Trois énormes rapports de l’Observatoire de la Démocratie créé en 96 analysent de façon très complète et intéressante les différents aspects de la Démocratie Locale dans le 20éme, à partir d’enquêtes sous formes d’interviews des conseiller(e)s mais aussi du public menées pendant des mois par des chercheurs et des étudiants très motivés, avec questionnaires, statistiques, etc. dans chacun des 7 quartiers ; Cet observatoire était constitué de chercheurs indépendants et parfois très connus. Ils indiquent que les présences dans les séances des conseils ont oscillé entre 50 et 150 avec une forte fréquence de 100, y compris et peut-être surtout en fin de mandature. L’influence du Délégué du maire sur la préparation des réunions, la discussion en séance, les avis et vœux émis en conseil a été jugée forte ou très forte par les sondés avec des chiffres variant entre 65 et 68% ; ce délégué a été perçu comme porte-parole du quartier par 59% contre 27% qui voyaient en lui le représentant de la mairie dans le quartier (cela a pu peser dans les choix du maire Charzat en 2001 pour la présidence des conseils).

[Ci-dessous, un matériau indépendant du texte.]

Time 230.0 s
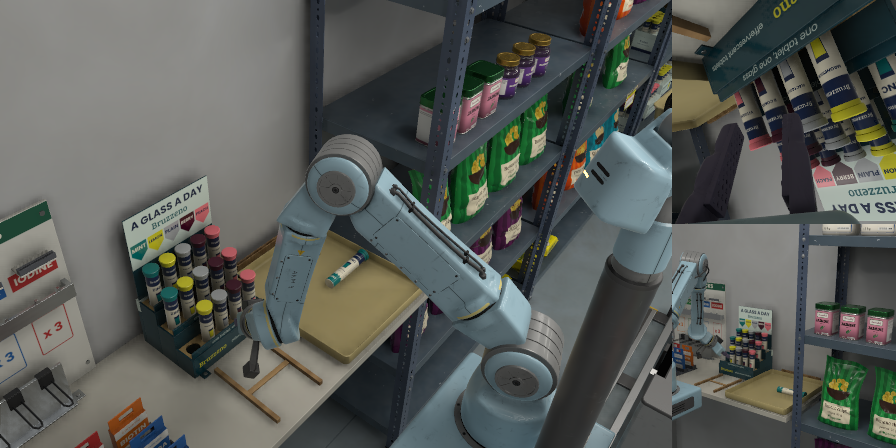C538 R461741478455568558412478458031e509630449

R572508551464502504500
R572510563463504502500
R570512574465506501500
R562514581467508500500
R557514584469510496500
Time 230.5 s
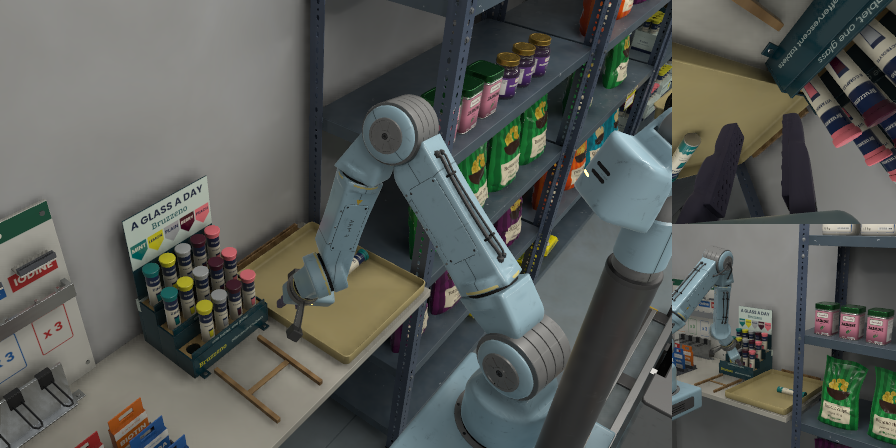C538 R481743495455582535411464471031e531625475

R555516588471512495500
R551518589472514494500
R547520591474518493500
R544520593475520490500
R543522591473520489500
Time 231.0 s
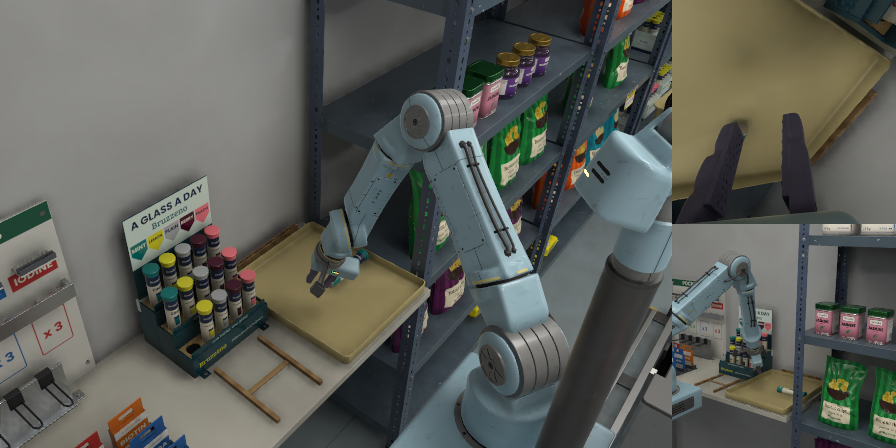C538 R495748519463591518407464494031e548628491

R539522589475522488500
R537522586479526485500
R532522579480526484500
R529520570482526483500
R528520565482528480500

Les thèmes de discussion préférés ont été : environnement-cadre de vie pour 69%, sécurité pour 61%, urbanisme pour 56%, voirie-propreté pour 51%, fêtes pour 45%, logement pour 38%, jeunesse et sports pour 27%, crèches-scolarité pour 26% (on pouvait donner plusieurs réponses) Il souligne aussi que progressivement les spectateurs-spectatrices des conseils non conseiller(e)s ( les conseillers de quartier sont assis autour de la table en U solennelle, avec le maire et les élus) ont imposé leur prise de parole, soit au début, soit sur chaque sujet, après les interventions des conseiller(e)s, soit en fin de séance ; Les situations sont très variables. Pour les votes, des vœux en particulier, seuls les conseiller(e)s votent.